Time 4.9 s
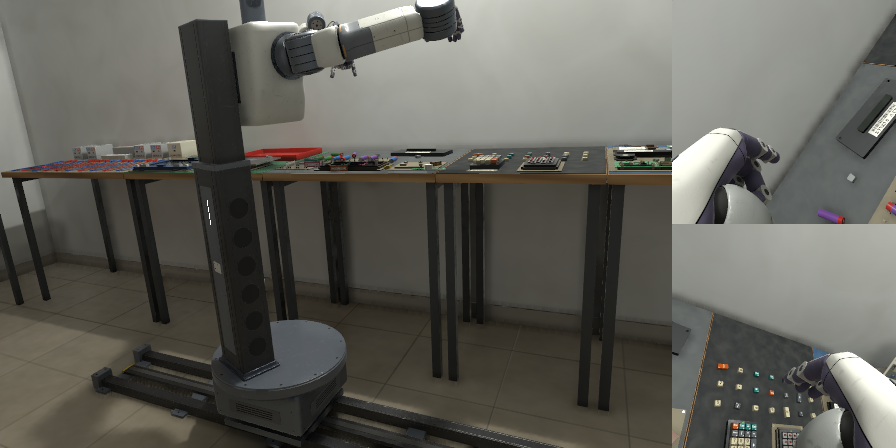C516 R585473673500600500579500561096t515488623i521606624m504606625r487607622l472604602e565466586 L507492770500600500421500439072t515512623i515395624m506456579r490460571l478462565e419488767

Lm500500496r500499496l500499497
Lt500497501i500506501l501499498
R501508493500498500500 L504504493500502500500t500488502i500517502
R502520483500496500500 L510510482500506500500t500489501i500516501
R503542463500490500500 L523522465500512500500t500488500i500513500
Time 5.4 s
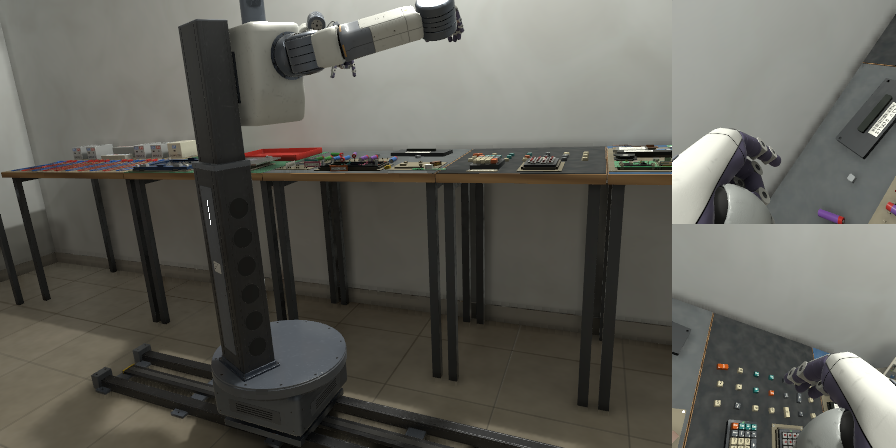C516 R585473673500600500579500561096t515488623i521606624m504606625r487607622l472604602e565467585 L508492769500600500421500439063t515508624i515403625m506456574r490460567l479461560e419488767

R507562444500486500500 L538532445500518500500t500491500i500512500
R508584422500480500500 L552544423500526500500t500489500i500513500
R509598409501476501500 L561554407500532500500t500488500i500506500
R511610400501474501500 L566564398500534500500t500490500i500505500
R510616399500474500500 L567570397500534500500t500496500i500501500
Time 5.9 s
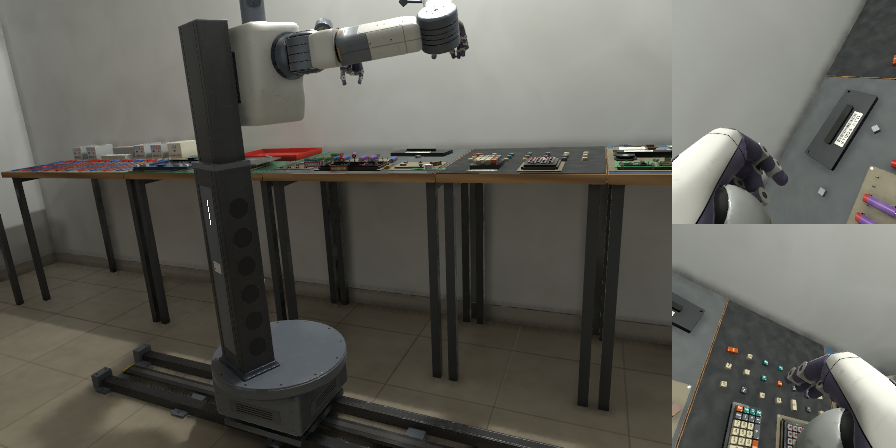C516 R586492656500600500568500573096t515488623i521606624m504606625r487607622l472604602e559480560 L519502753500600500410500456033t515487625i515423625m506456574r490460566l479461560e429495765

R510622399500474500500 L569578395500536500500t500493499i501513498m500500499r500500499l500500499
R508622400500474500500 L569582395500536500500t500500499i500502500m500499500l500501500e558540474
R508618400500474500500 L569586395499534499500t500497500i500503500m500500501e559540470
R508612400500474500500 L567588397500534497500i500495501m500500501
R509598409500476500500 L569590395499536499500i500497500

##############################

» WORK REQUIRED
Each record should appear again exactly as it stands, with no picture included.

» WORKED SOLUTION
Time 4.9 s
C516 R585473673500600500579500561096t515488623i521606624m504606625r487607622l472604602e565466586 L507492770500600500421500439072t515512623i515395624m506456579r490460571l478462565e419488767

Lm500500496r500499496l500499497
Lt500497501i500506501l501499498
R501508493500498500500 L504504493500502500500t500488502i500517502
R502520483500496500500 L510510482500506500500t500489501i500516501
R503542463500490500500 L523522465500512500500t500488500i500513500
Time 5.4 s
C516 R585473673500600500579500561096t515488623i521606624m504606625r487607622l472604602e565467585 L508492769500600500421500439063t515508624i515403625m506456574r490460567l479461560e419488767

R507562444500486500500 L538532445500518500500t500491500i500512500
R508584422500480500500 L552544423500526500500t500489500i500513500
R509598409501476501500 L561554407500532500500t500488500i500506500
R511610400501474501500 L566564398500534500500t500490500i500505500
R510616399500474500500 L567570397500534500500t500496500i500501500
Time 5.9 s
C516 R586492656500600500568500573096t515488623i521606624m504606625r487607622l472604602e559480560 L519502753500600500410500456033t515487625i515423625m506456574r490460566l479461560e429495765

R510622399500474500500 L569578395500536500500t500493499i501513498m500500499r500500499l500500499
R508622400500474500500 L569582395500536500500t500500499i500502500m500499500l500501500e558540474
R508618400500474500500 L569586395499534499500t500497500i500503500m500500501e559540470
R508612400500474500500 L567588397500534497500i500495501m500500501
R509598409500476500500 L569590395499536499500i500497500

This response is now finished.